The Camp in the Woods.—Weapons of War.—An Interruption.—An old Friend.—A Mineral Bod.—Tremendous Excitement.—-Captain Corbet on the Rampage.—A Pot of Gold.
THE spring recess was over, and the boys of the Grand Pré School were now to turn from play to study. The last day of their liberty was spent by the “B. O. W. C.” at their encampment in the woods. They found it in so good a condition, that it was even more attractive than when they left it. The dam had proved water-tight; the pool was full to the brim; the trees overhung with a denser foliage, while all around the fresh-turned earth was covered with young grass, springing forth with that rapidity which marks the growth of vegetation in these colder regions.
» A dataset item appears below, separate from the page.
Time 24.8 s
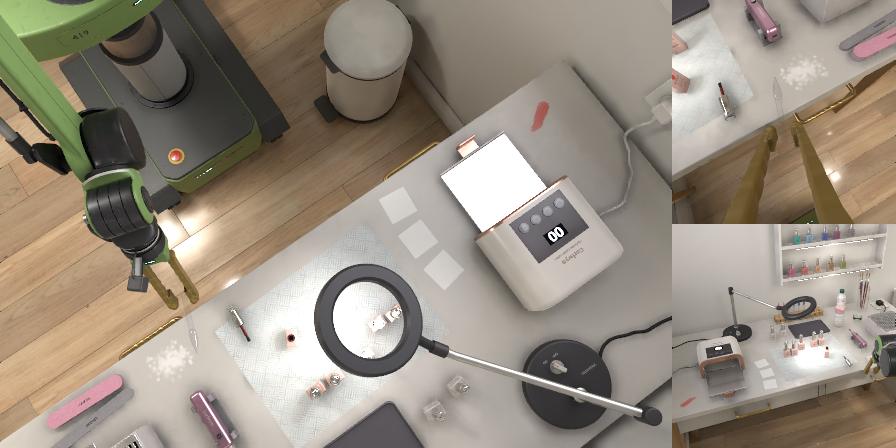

It was early in the day when they came up, and they were accompanied by the Perpetual Grand Panjandrum, who carried on his woolly head a basket crammed to the top with a highly-diversified and very luxurious lunch, which it had been the joy of that aged functionary to gather for the present occasion.
“Dar!” he exclaimed, as he put down his burden. “Ef you habn’t enough to feed you dis time, den I’m a nigga. Dar’s turkeys, an mutton pies, an hoe-cakes, an ham, an ginger-beer, an doughnuts, an de sakes ony knows what. All got up for de special benefit ob de Bee see double bubble Bredren, by de Gran Pan dandle drum. You’ll be de greatest specims ob chil’en in de woods dat ebber I har tell on. You gwine to be jes like wild Injins, and live in de wilderness like de prophets; an I’m gwine to be de black raven dat’ll bring you food. But now,” he added, “de black crow must fly back agen.”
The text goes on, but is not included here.